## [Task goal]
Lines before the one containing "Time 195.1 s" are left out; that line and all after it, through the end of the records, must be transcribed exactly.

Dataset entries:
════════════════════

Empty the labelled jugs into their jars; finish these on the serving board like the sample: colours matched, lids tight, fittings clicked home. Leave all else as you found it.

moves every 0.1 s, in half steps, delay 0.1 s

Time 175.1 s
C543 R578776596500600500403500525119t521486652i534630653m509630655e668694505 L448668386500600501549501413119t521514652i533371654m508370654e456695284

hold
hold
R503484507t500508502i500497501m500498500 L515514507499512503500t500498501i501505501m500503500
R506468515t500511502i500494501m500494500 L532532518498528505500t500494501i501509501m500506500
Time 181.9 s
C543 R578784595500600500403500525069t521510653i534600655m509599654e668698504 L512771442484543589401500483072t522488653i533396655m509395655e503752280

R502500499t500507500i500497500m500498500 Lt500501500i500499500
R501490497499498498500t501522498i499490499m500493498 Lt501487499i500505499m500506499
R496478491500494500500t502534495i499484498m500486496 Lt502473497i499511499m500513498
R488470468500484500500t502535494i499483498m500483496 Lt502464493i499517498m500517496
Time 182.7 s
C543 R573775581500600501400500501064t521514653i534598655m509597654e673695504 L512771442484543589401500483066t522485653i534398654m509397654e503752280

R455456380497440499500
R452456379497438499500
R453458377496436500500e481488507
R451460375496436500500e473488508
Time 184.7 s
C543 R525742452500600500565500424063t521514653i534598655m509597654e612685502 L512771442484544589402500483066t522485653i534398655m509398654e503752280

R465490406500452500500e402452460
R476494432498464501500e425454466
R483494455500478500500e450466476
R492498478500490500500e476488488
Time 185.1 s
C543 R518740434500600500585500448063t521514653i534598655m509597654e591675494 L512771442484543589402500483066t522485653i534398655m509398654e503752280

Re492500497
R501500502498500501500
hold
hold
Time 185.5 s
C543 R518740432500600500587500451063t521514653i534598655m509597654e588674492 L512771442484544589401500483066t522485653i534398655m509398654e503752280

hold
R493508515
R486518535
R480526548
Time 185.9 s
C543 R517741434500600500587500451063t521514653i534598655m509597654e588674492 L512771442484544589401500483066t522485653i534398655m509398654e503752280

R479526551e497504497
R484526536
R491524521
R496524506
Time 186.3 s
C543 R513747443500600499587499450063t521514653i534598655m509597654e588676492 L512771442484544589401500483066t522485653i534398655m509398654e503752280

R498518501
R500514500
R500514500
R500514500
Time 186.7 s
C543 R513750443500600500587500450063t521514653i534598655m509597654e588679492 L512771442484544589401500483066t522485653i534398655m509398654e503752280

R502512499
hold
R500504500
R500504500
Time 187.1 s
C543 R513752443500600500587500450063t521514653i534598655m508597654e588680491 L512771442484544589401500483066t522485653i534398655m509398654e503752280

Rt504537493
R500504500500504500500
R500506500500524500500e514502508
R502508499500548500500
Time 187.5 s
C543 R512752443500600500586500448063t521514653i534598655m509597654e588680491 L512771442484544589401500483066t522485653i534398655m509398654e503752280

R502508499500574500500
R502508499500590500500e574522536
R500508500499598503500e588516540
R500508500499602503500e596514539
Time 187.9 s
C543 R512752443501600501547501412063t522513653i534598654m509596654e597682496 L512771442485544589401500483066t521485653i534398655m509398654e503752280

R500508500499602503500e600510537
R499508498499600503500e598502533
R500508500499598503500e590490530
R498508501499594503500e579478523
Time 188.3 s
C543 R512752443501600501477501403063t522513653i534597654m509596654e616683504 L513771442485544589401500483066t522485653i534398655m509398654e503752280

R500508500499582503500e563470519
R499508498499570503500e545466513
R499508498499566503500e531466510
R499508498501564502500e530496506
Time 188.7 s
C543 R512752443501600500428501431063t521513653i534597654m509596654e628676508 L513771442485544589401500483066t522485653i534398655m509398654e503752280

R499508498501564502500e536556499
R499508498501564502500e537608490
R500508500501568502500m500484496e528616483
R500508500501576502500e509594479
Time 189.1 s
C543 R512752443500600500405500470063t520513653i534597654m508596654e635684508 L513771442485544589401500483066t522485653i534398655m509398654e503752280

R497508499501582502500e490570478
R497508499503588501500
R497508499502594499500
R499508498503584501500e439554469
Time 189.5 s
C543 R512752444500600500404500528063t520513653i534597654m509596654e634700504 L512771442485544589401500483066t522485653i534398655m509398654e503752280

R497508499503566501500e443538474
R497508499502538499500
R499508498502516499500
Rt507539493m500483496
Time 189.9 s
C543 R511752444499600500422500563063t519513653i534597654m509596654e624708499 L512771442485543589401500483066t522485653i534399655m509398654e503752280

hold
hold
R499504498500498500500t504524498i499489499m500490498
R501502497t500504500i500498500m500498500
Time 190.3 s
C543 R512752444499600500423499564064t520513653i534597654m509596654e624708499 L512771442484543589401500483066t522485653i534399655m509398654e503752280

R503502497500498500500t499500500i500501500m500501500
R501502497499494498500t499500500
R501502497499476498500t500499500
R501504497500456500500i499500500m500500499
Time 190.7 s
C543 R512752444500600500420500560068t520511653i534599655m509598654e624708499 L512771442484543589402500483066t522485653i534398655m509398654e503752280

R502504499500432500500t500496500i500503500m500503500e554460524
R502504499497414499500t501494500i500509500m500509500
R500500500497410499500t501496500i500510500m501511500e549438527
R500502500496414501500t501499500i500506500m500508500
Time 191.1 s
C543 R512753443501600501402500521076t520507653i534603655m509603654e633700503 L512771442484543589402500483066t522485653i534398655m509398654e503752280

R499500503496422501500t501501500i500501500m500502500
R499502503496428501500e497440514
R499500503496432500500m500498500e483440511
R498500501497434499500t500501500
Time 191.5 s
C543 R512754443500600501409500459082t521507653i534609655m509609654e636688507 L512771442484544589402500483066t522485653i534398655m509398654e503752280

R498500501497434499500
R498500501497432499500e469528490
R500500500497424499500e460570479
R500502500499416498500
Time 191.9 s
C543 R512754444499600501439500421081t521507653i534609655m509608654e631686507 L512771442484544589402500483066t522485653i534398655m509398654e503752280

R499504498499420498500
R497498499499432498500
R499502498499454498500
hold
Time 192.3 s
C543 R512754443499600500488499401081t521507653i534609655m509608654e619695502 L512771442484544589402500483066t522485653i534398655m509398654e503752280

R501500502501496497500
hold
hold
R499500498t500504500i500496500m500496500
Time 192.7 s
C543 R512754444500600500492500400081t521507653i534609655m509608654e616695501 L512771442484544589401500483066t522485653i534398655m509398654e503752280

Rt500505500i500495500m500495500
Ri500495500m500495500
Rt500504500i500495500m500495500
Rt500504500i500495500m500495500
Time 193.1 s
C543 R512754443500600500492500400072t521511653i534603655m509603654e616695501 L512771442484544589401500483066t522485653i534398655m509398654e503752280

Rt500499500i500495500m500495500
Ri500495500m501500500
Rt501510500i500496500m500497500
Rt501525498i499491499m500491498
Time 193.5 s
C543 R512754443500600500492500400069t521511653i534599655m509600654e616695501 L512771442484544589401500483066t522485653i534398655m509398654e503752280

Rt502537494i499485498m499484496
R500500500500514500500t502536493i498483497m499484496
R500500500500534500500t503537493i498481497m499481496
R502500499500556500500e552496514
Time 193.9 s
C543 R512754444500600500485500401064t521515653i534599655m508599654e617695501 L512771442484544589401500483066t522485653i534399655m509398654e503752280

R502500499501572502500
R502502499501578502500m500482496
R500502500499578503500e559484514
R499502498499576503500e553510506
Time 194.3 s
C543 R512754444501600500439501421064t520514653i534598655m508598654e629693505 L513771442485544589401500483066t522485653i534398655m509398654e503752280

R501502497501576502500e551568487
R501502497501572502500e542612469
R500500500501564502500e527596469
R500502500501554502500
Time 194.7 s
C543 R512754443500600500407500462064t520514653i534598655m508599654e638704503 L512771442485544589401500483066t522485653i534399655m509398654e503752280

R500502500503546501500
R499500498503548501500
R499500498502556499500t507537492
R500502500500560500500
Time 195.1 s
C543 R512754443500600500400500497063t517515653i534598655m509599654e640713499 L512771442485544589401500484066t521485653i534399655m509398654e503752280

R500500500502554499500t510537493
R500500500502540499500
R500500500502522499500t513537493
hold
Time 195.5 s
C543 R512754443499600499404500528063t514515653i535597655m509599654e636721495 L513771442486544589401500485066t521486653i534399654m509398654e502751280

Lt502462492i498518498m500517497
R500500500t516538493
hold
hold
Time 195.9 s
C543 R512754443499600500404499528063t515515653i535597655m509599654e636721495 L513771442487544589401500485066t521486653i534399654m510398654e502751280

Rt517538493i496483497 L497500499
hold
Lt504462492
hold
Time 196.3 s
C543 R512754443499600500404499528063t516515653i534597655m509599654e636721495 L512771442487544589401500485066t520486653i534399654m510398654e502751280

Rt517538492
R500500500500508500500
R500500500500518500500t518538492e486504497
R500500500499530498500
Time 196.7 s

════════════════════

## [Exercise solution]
Time 195.1 s
C543 R512754443500600500400500497063t517515653i534598655m509599654e640713499 L512771442485544589401500484066t521485653i534399655m509398654e503752280

R500500500502554499500t510537493
R500500500502540499500
R500500500502522499500t513537493
hold
Time 195.5 s
C543 R512754443499600499404500528063t514515653i535597655m509599654e636721495 L513771442486544589401500485066t521486653i534399654m509398654e502751280

Lt502462492i498518498m500517497
R500500500t516538493
hold
hold
Time 195.9 s
C543 R512754443499600500404499528063t515515653i535597655m509599654e636721495 L513771442487544589401500485066t521486653i534399654m510398654e502751280

Rt517538493i496483497 L497500499
hold
Lt504462492
hold
Time 196.3 s
C543 R512754443499600500404499528063t516515653i534597655m509599654e636721495 L512771442487544589401500485066t520486653i534399654m510398654e502751280

Rt517538492
R500500500500508500500
R500500500500518500500t518538492e486504497
R500500500499530498500
Time 196.7 s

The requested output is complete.